The third morning of celebration began not with fanfare, but with silence.

Not the ceremonial kind—no flutes, no poetry recitations. Just the low hush of wind combing through bamboo, and the breath of incense curling in slow spirals toward the vaulted ceiling of the ancestral meditation hall.

Lord Li Zhenhua sat cross-legged on the raised dais, unmoving.

His back was straight. Arms folded within the sleeves of a dark crimson robe stitched with gold-threaded dragons. His eyes remained closed—not in prayer, but in focus.

Stillness wrapped around him like a second skin.

Behind him, the ancestral tablets of the Li line pulsed faintly, one by one, each rhythm syncing with the next. The spirits of the house—dead generals, forgotten saints, executioners, architects, sons who died too young and fathers who lived too long—watched in stoic silence.

This was their hall.

And this morning, he needed them.

Because he was troubled.

Not by politics. Not by war.

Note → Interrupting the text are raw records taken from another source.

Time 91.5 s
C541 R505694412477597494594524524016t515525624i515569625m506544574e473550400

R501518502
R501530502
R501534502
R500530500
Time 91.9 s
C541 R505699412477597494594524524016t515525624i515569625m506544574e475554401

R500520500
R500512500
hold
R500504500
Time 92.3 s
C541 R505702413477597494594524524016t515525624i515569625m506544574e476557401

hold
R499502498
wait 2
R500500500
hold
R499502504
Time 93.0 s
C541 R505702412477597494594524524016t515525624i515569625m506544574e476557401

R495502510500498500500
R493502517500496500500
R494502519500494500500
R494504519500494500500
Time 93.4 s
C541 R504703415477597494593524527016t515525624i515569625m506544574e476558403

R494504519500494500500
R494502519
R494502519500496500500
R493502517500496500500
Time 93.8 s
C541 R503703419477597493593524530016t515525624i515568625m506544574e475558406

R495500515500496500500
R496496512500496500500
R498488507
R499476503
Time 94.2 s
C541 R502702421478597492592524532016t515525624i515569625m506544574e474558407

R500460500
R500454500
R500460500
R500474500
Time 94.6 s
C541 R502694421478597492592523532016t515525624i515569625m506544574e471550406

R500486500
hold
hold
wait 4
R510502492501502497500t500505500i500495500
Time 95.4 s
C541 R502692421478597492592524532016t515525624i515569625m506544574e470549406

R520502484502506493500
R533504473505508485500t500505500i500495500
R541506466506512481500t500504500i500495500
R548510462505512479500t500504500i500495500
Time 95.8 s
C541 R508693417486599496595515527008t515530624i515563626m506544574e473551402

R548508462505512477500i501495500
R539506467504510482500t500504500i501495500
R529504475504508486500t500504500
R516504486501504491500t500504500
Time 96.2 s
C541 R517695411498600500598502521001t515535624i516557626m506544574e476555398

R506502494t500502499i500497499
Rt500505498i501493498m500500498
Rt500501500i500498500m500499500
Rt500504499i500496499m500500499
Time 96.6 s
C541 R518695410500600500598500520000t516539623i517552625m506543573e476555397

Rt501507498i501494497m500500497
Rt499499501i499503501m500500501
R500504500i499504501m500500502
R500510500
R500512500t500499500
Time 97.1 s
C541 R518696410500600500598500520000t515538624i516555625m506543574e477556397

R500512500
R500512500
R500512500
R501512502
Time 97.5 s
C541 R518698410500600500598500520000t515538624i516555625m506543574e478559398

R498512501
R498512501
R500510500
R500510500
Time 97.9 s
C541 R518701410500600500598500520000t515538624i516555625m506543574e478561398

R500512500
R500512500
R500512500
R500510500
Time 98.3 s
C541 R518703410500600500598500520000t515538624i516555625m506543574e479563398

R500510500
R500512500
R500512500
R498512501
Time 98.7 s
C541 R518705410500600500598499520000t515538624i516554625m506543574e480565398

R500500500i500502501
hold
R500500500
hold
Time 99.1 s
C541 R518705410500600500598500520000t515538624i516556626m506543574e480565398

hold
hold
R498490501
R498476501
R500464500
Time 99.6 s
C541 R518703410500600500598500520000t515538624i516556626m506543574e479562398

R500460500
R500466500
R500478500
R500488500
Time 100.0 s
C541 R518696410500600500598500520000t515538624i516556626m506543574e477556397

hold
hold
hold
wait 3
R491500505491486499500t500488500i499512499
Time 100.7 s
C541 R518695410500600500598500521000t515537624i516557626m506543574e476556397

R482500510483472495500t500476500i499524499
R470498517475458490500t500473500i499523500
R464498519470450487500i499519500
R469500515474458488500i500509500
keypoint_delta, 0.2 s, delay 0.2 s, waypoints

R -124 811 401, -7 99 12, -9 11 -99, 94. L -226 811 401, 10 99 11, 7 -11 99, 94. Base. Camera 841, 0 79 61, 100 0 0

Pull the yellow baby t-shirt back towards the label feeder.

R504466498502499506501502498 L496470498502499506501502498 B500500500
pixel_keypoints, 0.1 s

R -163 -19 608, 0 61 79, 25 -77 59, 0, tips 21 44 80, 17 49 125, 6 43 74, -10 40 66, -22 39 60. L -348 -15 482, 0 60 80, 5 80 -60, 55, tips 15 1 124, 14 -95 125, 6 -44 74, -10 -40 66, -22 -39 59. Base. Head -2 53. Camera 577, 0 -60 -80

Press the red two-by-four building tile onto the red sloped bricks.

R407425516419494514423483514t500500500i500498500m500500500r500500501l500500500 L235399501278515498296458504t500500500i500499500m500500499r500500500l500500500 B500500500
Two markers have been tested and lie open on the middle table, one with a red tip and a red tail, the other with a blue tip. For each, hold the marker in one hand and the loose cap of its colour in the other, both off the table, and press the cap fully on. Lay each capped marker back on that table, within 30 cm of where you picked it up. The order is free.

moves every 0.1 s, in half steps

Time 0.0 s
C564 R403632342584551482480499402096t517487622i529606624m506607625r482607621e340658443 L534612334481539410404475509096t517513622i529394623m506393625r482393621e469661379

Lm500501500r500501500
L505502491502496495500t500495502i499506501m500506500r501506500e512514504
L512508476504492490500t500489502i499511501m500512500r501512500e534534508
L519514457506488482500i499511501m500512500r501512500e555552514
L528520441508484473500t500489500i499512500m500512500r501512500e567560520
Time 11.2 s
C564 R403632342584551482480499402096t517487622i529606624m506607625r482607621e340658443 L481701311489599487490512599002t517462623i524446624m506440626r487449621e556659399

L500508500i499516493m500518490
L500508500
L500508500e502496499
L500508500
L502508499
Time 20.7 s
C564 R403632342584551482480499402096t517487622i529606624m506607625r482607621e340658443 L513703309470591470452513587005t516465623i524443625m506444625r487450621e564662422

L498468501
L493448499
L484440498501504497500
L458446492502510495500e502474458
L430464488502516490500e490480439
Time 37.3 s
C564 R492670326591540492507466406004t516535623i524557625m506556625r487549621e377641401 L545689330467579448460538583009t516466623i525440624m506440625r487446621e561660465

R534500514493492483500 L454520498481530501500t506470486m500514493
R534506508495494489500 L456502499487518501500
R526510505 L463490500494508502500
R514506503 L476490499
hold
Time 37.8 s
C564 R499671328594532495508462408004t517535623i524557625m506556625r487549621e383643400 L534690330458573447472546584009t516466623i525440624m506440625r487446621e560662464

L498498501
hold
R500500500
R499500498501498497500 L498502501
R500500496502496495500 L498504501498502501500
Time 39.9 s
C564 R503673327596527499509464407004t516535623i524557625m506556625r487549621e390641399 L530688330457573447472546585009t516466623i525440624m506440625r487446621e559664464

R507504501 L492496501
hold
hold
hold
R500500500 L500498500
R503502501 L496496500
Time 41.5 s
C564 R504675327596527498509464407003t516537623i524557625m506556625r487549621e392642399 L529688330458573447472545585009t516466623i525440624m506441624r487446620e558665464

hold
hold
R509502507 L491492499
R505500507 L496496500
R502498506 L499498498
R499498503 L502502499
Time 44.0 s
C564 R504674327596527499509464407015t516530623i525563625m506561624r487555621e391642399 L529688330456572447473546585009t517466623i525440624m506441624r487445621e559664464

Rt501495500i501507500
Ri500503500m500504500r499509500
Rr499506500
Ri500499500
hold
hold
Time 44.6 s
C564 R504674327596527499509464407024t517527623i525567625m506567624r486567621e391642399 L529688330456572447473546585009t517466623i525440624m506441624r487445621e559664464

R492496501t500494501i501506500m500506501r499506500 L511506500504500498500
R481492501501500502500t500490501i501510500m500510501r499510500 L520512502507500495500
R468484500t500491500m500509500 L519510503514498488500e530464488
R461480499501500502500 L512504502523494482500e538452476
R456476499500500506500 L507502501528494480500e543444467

Those were solvable.

This... was personal.

His breath was even, but his thoughts moved in silent knots.

Vivian.

His daughter. Both the flower and blade of his house. The one who was supposed to need no one—not lover, not consort, not rival.

He had trained her not in affection, but in legacy. She had mastered inheritance the way other girls mastered embroidery—threading duty through every word she didn't say.

She was the future of House Li.

And now she had a husband.

Zhenhua's lips didn't move, but his jaw tightened subtly.

Zhou Ethan.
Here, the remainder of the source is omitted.